娲恬心中也总算踏实了一些,不过他的眉头依然紧锁,这业障转嫁可是随时会遭到反噬的,他小心翼翼地感应着自身,生怕一个不留神遭到天谴。
业火焚身,雷鹰感受到了极致的痛苦。那种痛苦与身体没有丝毫的关系,而是灵魂。他的灵魂仿佛进入了无边的炼狱,仿佛被地底的岩浆铺天盖地盖住,那灼烧感觉比之听雷闪电劫伤害更加复杂,似有毒和热惧重,饶是以他如今精神力之强悍也难忍受。他相信,他最多可以在这样的灼烧之感下坚持一分钟。一分钟之后,生死难料。他有些不明白为什么自己身无业障却能被这业火所烧。
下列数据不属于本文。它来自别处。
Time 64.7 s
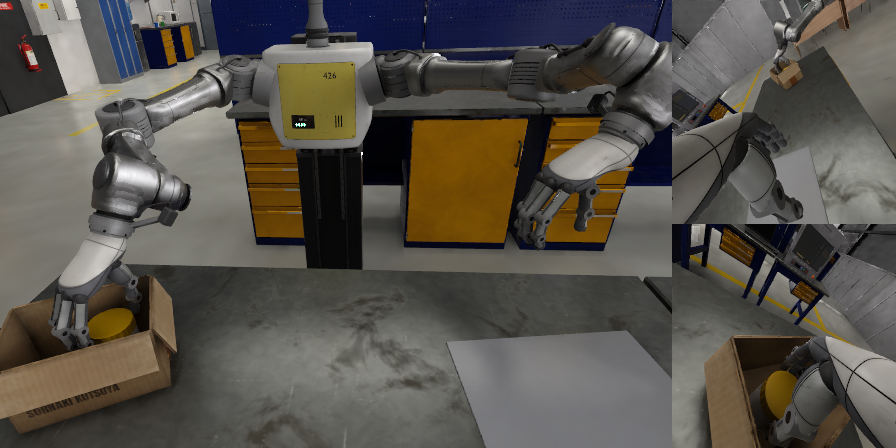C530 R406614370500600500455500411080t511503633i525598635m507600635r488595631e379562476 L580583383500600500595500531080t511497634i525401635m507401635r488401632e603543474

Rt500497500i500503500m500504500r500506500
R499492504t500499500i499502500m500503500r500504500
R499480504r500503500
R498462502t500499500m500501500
立即的,他怀疑是娲恬在从中使坏,但是此刻的他奇痛难耐,又被束住手脚,丝毫没有反抗和逃脱的能力只能撕心裂肺地咒骂着:“娲恬,你卑鄙!无耻,你就算用手段赢了我,也休想用我要挟师兄前来!”
言长老见雷鹰在业火之中挣扎,之前交手的失利和监牢的损坏的气愤一下烟消云散,他甚至开始口嗨道:“大胆,竟敢辱骂城主。城主这人等下死活都不能留了,若是放过他,您的尊严何在,我们冰封城的威严何在!一定要杀一儆百以儆效尤!”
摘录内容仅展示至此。